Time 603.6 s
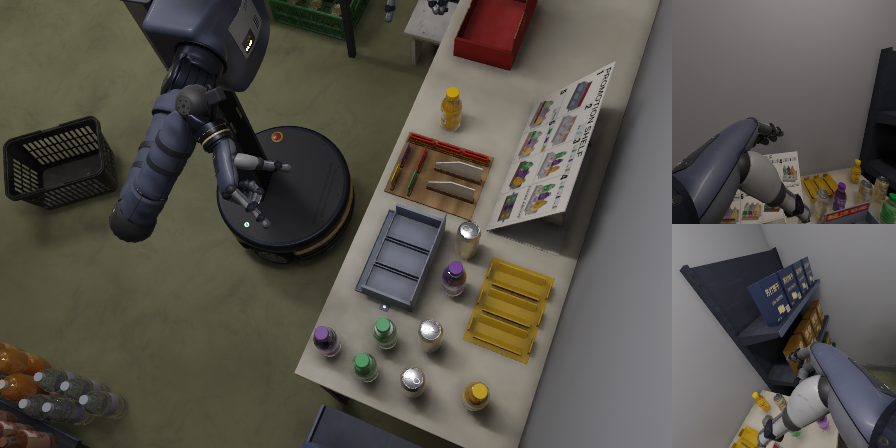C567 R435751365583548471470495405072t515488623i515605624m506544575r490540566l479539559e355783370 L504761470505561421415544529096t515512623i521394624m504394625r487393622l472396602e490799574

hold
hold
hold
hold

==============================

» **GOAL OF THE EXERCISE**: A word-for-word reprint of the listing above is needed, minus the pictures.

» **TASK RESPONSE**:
Time 603.6 s
C567 R435751365583548471470495405072t515488623i515605624m506544575r490540566l479539559e355783370 L504761470505561421415544529096t515512623i521394624m504394625r487393622l472396602e490799574

hold
hold
hold
hold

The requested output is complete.